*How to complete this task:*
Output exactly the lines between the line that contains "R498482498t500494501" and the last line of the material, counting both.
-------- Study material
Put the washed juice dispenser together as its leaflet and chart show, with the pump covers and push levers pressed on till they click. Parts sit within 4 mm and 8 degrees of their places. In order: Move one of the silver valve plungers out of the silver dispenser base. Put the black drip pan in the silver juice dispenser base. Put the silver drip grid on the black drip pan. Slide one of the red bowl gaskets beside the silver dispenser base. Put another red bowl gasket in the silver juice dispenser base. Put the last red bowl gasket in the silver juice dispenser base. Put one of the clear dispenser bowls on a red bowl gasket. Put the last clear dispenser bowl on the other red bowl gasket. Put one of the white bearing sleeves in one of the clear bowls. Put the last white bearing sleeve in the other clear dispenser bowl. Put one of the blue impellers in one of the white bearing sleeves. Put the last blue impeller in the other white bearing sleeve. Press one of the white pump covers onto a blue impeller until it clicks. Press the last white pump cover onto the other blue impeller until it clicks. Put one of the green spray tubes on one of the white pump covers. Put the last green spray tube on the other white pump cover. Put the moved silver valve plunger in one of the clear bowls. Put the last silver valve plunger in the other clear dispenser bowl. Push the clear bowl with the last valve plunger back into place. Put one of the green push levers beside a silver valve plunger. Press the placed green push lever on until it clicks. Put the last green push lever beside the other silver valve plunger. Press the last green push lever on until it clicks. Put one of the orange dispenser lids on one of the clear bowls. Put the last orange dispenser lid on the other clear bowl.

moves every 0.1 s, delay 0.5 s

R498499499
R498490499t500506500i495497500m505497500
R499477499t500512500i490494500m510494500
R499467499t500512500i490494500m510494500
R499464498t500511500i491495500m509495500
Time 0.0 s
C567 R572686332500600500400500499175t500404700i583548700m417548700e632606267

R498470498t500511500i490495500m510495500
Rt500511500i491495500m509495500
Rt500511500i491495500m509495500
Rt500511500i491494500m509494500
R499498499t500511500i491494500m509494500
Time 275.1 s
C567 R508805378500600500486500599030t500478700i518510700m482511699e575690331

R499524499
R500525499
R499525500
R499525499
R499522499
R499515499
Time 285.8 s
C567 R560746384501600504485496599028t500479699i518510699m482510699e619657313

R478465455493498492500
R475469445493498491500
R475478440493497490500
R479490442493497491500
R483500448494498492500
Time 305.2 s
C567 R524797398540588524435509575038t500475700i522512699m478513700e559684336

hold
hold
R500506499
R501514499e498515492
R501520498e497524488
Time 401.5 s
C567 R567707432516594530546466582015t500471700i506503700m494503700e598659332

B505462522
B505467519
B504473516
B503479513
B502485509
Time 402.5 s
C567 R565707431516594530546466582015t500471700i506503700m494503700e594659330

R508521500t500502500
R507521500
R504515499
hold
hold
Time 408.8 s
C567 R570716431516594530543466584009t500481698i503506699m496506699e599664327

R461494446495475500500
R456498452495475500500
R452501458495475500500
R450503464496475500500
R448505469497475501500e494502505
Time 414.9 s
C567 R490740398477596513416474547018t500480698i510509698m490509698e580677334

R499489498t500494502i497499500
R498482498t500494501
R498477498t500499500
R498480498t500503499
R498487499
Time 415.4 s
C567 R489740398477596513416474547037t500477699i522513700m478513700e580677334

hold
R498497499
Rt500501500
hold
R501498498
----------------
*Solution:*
R498482498t500494501
R498477498t500499500
R498480498t500503499
R498487499
Time 415.4 s
C567 R489740398477596513416474547037t500477699i522513700m478513700e580677334

hold
R498497499
Rt500501500
hold
R501498498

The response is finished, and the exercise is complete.